Cons of Work titles being in English (as opposed to whatever language they are in)

Pros of Work titles being in English

Want to make a case for the change? Show me data that supports it. Show me bounce statistics from users landing on non-English works. Show me emails from users who are upset about having to deal with non-English titles of non-English books. It's a data driven site, so where is the data that supports this?

cdrini commented 4 years ago

@LeadSongDog

We should have a mechanism that can show all the distinct titles of a work, with preference to those in whatever language the user asks for.

Strong agree; in the long term I think the work should list all titles (in some fashion). This is mostly deciding what to do in the interim until we have the time to work on that.

cdrini commented 4 years ago

@jessamynwest Thank you for the feedback; I honestly want to have a discussion about this, but felt like I was getting auto-shut down with "What is wrong with you?" style comments.

dcapillae commented 4 years ago

@LeadSongDog wrote:

The oldest surviving text is the 1478 collected works, where the translation into Latin is attributed to Rinuccio d'Arezzo with the Latin title Vita et Fabulae. We certainly can't be sure what the first Greek titles were, nor can we be sure that the stories originated with Aesop. What we can do is identify the earliest known text, from which others are derived.

I'm not a specialist in the field. Librarians and archivists surely know what to do in these cases.

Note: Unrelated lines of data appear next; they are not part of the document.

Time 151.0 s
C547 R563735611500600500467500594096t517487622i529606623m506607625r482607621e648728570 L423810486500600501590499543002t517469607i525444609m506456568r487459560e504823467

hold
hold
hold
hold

Consulting some cataloguing manuals, they prescribe that the transcription of the title must respect the spelling of the original work (the oldest book preserved, in this case). Some manuals also indicate how to transcribe certain letters of the original title which are not directly equivalent to modern letters in the case of old documents.

BrittanyBunk commented 4 years ago

PS - Why don't we just have a big yellow star next to the original work and float it to the top? So from what I see, the format would be:

How does this all sound? Thanks everyone for coming together and really hashing it out. It's really awesome in working it all out.

@hornc Not sure why this has a close label, as some of this is not hard to add in. (some is though)

seabelis commented 4 years ago

There's a difference between translating a title and the title of a translated work. Literal translations are highly problematic.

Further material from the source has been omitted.